The Clausius-Clapeyron equation relates vapor pressure to temperature: ln(P₂/P₁) = -ΔH_vap/R × (1/T₂ - 1/T₁), where P is vapor pressure, T is temperature, ΔH_vap is enthalpy of vaporization, and R is the gas constant. It's important because it describes how vapor pressure changes with temperature, explains why liquids boil at different temperatures, and is fundamental for understanding phase equilibria, distillation processes, and atmospheric phenomena. Our Clausius-Clapeyron Equation Calculator helps you quickly determine vapor pressures, temperatures, or enthalpy values.
How do I calculate vapor pressure from temperature?
Use ln(P₂/P₁) = -ΔH_vap/R × (1/T₂ - 1/T₁). Enter known vapor pressure at one temperature, enthalpy of vaporization, and the new temperature. The calculator will compute the vapor pressure at the new temperature.

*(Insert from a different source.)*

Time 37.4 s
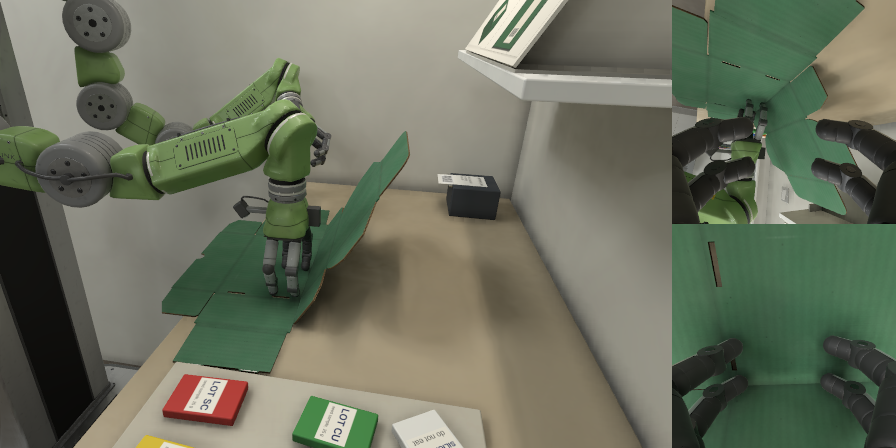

For example, if P₁ = 760 mmHg at T₁ = 373.15 K, ΔH_vap = 40.7 kJ/mol, and T₂ = 393.15 K, then P₂ ≈ 1480 mmHg.
What is enthalpy of vaporization?
Enthalpy of vaporization (ΔH_vap) is the energy required to vaporize one mole of liquid at constant pressure. Units are typically kJ/mol. Higher values indicate stronger intermolecular forces. Water has ΔH_vap = 40.7 kJ/mol at 100°C. It's positive (endothermic) because energy is required to break intermolecular bonds.
What temperature units should I use?
Use Kelvin (K) for temperature in Clausius-Clapeyron equation. Convert from Celsius: K = °C + 273.15. Convert from Fahrenheit: K = (°F + 459.67) × 5/9. The calculator handles conversions automatically, but always ensure temperatures are in Kelvin for calculations.

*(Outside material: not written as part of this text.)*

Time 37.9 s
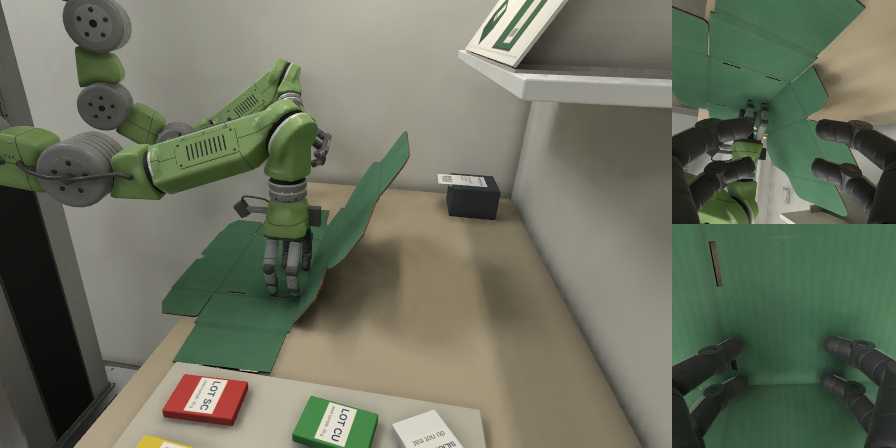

When is the Clausius-Clapeyron equation valid?
The Clausius-Clapeyron equation is valid when enthalpy of vaporization is approximately constant over the temperature range and when the vapor behaves ideally. It's most accurate for moderate temperature ranges (typically ±50°C) and when the liquid-vapor equilibrium is well-established. For very large temperature ranges, ΔH_vap may vary significantly.
How do I calculate boiling point at different pressure?
Use the rearranged equation: T₂ = 1 / (1/T₁ - (R/ΔH_vap) × ln(P₂/P₁)). Enter known boiling point T₁ at pressure P₁, enthalpy of vaporization, and new pressure P₂. The calculator will compute the boiling point at P₂. Lower pressure means lower boiling point—this is why water boils at lower temperatures at high altitude.
What is the relationship between vapor pressure and temperature?
Vapor pressure increases exponentially with temperature. The Clausius-Clapeyron equation shows this exponential relationship: P₂ = P₁ × exp(-ΔH_vap/R × (1/T₂ - 1/T₁)). For most liquids, vapor pressure approximately doubles for every 10-15°C temperature increase.
How do I calculate enthalpy of vaporization from vapor pressure data?
Use ΔH_vap = -R × ln(P₂/P₁) / (1/T₂ - 1/T₁). Enter vapor pressures at two temperatures. The calculator will compute enthalpy of vaporization. Alternatively, plot ln(P) vs 1/T and use slope = -ΔH_vap/R for multiple data points.
What is the gas constant R?
The gas constant R = 8.314 J/(mol·K) = 0.008314 kJ/(mol·K) = 1.987 cal/(mol·K). Use R = 8.314 J/(mol·K) when ΔH_vap is in J/mol, or R = 0.008314 kJ/(mol·K) when ΔH_vap is in kJ/mol. The calculator handles unit conversions automatically.
Why does vapor pressure increase with temperature?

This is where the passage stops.